Les définitions du tourisme issues des travaux scientifiques confirment les traits identifiés, à savoir que mobilité et ses impacts multiples sont caractéristiques du domaine touristique. Nous citerons par exemple l’anthropologue Edward M. Bruner (2005, p. 10) qui considère que le tourisme constitue l’un des plus grand mouvements de population de tous les temps. L’anthropologue Valene L. Smith fournit une définition particulièrement centrée sur la mobilité : The phenomenon of tourism occurs only when three elements — temporary leisure + disposable income + travel ethic — simultaneously occur. It is the sanctioning of travel within a culture that converts the use of time and resources into spatial or geographical social mobility59 (Smith, dans Nash et

al., 1981, p. 475)

59 « Le phénomène du tourisme ne se produit que lorsque trois éléments – temps libre occasionnel, revenu

disponible et éthique de voyage – sont activés simultanément. C’est la consécration du voyage au sein d’une culture qui convertit l’utilisation du temps et des ressources en mobilité sociale spatiale ou géographique ».

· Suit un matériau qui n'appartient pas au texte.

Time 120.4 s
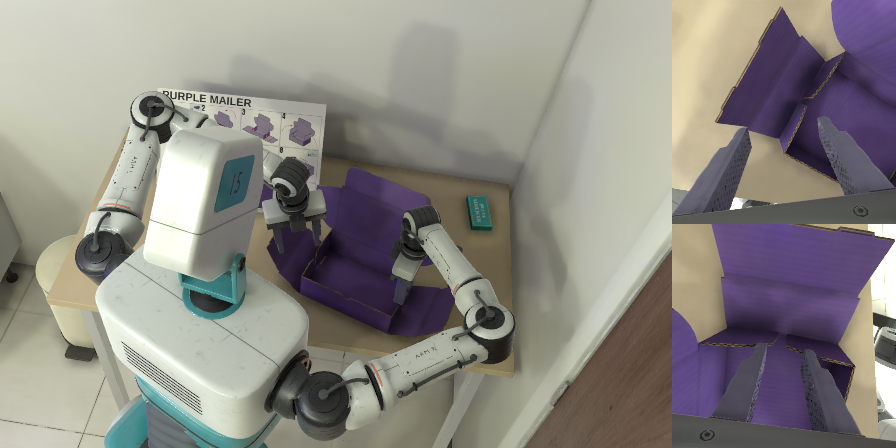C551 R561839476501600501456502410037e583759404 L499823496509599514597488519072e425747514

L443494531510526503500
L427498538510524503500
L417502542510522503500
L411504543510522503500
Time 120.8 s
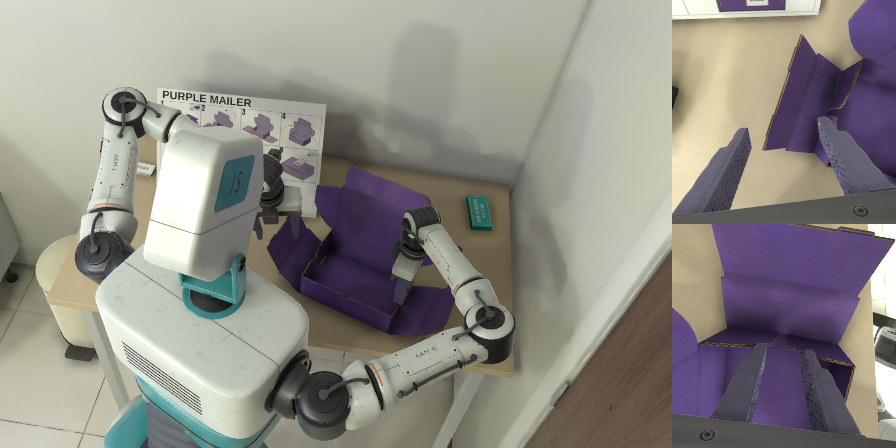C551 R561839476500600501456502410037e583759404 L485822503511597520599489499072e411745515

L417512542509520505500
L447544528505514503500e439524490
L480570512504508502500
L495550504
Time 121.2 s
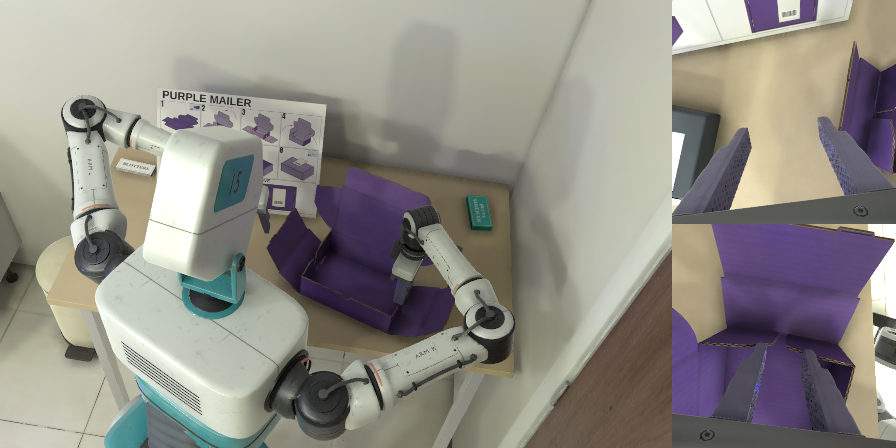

Cette citation indique notamment l'importance de la valorisation de cette mobilité (« travel ethic »). Nous soulignons également que Smith établit un parallèle entre la mobilité spatiale et/ou géographique et la mobilité sociale. Dans l'introduction à l’anthropologie du tourisme de Burns (1999) on notera aussi la récurrence des termes comme « voyage », « transport » ou « flux ».

Concernant l'ampleur des impacts liés au tourisme, on relèvera la description proposée par Salah Wahab et Chris Cooper, chercheurs en études touristiques :

Tourism is not a clear-cut sector but an all-embracing and pervasive domain of service and industrial activities. It touches upon almost all spheres of national life within the country and that is particularly the reason why a sound state policy of tourism should be essentially formulated before any significant tourism investment projects are launched. As rightly put by MacCannell, tourism is an ideological framing of history, nature and tradition; a framing that has the power to reshape culture and nature to its own needs (MacCannell, 1992)60 (Wahab & Cooper, 2001, p. 5)

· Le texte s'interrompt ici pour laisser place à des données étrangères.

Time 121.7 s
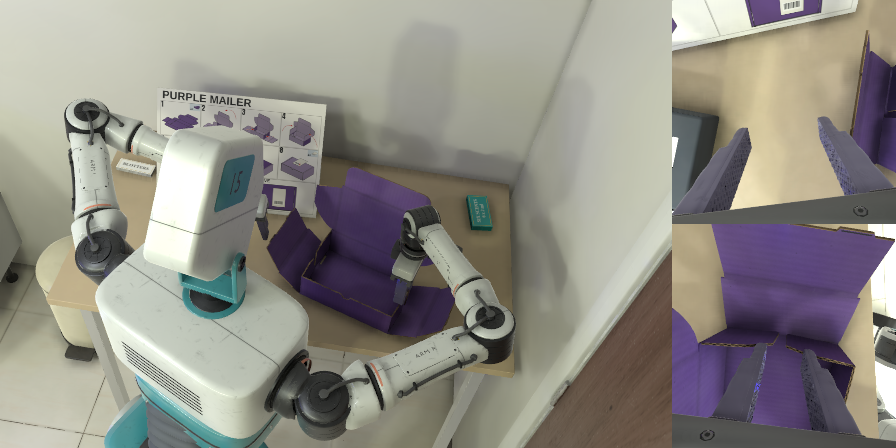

On retiendra ici que les activités touristiques ont la particularité, non seulement de pénétrer dans tous les aspects de la vie sociale dans le milieu touché, mais aussi de les modeler en fonction de ses intérêts, en tant qu'il constitue une industrie, et par conséquent, basé sur le profit.

En conclusion, les définitions du tourisme – que ce soit les définitions de référence générales ou scientifiques – comprennent un certain nombre de points communs. La mobilité peut être identifiée comme la caractéristique principale, puisqu’il s’agit de la motivation même du tourisme. Le deuxième point capital est la capacité du tourisme à influencer et à modifier profondément et transversalement les milieux dans lesquels il s'installe.

Ces éléments relevés comme des caractéristiques du tourisme semblent faire écho à celles relevées dans la définition de la globalisation proposée plus haut. Nous proposerons d'abord de montrer que la prééminence de la mobilité forme un lien étroit entre ces deux phénomènes. Nous irons ensuite plus loin en expliquant pourquoi le tourisme est un résultat typique des effets de la globalisation, et qu'il permet donc, en tant que miroir de celle-ci, d'en comprendre les dynamiques. Enfin, nous terminerons en exposant les faits qui semblent indiquer que le tourisme agit aussi comme un milieu producteur de globalisation.

60 « Le tourisme n’est pas un secteur clairement délimité, il s’agit d’un domaine englobant et pénétrant

d’activités industrielles et de services. Il touche à presque toutes les sphères de la vie nationale à l’intérieur d’un pays, et c’est la raison pour laquelle les états doivent formuler de façon essentielle une politique solide du tourisme avant de lancer des projets importants d’investissement touristique. Comme MacCannell le dit à juste titre, le tourisme est un encadrement idéologique de l'histoire, de la nature et de la tradition ; un encadrement qui a le pouvoir de refaçonner culture et nature selon ses propres besoins ».